Structural basis of ligand recognition by PABC, a highly specific peptide-binding domain found in poly(A)-binding protein and a HECT ubiquitin ligase.

The C-terminal domain of poly(A)-binding protein (PABC) is a peptide-binding domain found in poly(A)-binding proteins (PABPs) and a HECT (homologous to E6-AP C-terminus) family E3 ubiquitin ligase. In protein synthesis, the PABC domain of PABP functions to recruit several translation factors possessing the PABP-interacting motif 2 (PAM2) to the mRNA poly(A) tail. We have determined the solution structure of the human PABC domain in complex with two peptides from PABP-interacting protein-1 (Paip1) and Paip2. The structures show a novel mode of peptide recognition, in which the peptide binds as a pair of beta-turns with extensive hydrophobic, electrostatic and aromatic stacking interactions. Mutagenesis of PABC and peptide residues was used to identify key protein-peptide interactions and quantified by isothermal calorimetry, surface plasmon resonance and GST pull-down assays.
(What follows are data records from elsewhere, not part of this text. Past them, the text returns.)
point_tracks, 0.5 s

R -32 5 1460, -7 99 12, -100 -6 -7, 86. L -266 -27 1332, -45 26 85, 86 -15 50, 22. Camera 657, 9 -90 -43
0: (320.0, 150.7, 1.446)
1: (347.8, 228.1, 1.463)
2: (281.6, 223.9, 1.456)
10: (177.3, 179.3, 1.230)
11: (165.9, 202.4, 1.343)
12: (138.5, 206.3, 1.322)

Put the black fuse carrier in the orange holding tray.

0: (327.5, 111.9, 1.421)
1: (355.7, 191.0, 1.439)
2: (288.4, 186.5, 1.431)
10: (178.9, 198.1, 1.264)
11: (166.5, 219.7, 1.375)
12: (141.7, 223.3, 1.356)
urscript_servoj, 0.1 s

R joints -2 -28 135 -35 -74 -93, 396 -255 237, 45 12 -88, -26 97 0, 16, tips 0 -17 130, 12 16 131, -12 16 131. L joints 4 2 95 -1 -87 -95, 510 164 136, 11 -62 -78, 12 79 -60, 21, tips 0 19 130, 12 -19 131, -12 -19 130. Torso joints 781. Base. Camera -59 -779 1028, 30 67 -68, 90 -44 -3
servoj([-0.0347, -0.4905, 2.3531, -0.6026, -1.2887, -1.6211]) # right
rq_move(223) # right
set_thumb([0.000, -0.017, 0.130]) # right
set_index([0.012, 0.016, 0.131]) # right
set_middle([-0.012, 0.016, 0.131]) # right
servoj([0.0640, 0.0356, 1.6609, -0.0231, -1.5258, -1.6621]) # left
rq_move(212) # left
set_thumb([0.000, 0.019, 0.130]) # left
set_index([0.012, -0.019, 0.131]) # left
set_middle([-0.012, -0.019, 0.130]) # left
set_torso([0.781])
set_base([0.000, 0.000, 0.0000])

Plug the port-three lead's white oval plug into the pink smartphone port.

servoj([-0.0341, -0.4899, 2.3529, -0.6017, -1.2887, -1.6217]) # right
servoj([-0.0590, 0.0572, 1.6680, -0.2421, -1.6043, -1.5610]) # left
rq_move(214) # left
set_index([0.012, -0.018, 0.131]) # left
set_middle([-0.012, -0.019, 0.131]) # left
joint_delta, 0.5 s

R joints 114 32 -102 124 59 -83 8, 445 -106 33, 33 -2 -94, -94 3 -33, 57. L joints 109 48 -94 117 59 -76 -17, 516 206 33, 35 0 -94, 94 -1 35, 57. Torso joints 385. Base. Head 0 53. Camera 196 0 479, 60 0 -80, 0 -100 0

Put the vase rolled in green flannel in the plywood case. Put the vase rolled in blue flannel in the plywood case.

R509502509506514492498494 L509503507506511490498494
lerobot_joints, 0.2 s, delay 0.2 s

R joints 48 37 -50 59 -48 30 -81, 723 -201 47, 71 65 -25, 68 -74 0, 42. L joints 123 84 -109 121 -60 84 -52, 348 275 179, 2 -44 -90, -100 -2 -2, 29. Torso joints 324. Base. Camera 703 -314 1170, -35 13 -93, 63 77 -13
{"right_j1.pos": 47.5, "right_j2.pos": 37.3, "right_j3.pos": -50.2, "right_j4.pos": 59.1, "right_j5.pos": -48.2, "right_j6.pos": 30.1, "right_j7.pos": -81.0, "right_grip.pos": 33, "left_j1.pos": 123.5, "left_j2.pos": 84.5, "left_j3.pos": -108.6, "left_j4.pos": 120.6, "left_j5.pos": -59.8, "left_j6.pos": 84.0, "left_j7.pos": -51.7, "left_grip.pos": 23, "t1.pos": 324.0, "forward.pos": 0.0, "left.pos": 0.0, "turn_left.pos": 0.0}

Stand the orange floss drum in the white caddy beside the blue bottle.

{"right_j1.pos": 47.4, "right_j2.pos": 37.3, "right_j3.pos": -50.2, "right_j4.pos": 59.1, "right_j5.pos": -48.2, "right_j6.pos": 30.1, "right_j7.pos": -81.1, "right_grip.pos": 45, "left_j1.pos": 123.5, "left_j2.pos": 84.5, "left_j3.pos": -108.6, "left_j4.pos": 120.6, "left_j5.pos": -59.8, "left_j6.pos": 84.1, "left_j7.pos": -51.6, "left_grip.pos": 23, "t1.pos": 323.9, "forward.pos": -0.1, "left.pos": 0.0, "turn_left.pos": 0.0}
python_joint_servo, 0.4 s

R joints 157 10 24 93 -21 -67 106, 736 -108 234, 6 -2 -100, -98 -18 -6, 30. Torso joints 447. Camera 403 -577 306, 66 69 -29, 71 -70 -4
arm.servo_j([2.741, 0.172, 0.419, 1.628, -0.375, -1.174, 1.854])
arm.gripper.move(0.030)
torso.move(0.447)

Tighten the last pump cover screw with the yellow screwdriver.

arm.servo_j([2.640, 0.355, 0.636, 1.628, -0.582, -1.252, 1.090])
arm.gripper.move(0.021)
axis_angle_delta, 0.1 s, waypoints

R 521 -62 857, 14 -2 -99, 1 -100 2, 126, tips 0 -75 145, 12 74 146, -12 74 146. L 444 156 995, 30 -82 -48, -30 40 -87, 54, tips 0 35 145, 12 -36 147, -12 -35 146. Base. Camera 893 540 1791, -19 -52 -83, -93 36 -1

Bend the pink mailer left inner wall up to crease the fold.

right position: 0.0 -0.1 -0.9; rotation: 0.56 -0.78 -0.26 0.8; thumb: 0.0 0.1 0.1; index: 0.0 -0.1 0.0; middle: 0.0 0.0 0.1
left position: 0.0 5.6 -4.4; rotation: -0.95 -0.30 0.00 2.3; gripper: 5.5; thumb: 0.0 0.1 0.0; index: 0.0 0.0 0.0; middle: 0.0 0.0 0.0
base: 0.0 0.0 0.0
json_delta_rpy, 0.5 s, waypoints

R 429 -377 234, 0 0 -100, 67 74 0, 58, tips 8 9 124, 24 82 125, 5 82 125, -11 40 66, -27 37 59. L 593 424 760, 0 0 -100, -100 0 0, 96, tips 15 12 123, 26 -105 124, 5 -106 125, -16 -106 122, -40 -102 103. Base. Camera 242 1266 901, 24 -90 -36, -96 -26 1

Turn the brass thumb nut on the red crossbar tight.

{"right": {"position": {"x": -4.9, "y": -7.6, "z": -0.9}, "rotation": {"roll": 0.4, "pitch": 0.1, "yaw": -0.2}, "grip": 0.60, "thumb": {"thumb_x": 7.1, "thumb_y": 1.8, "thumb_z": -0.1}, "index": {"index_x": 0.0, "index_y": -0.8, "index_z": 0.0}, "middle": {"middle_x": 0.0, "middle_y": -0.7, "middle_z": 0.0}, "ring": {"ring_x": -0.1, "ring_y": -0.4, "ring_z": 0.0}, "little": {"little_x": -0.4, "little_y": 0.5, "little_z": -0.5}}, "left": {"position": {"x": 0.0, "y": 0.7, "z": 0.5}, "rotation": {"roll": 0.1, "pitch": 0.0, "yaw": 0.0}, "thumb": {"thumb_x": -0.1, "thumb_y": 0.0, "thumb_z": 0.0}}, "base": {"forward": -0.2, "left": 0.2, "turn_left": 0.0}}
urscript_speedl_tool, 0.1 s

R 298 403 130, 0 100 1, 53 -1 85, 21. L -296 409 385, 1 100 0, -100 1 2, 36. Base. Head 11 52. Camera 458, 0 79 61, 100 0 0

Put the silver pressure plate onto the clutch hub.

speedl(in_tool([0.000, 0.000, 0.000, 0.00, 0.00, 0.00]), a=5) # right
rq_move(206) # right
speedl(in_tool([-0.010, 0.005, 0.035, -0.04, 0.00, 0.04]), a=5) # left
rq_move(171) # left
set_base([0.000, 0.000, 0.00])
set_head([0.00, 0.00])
The results provide insight into the specificity of PABC in mediating PABP-protein interactions.[1]

References

  1. Structural basis of ligand recognition by PABC, a highly specific peptide-binding domain found in poly(A)-binding protein and a HECT ubiquitin ligase. Kozlov, G., De Crescenzo, G., Lim, N.S., Siddiqui, N., Fantus, D., Kahvejian, A., Trempe, J.F., Elias, D., Ekiel, I., Sonenberg, N., O'Connor-McCourt, M., Gehring, K. EMBO J. (2004) [Pubmed]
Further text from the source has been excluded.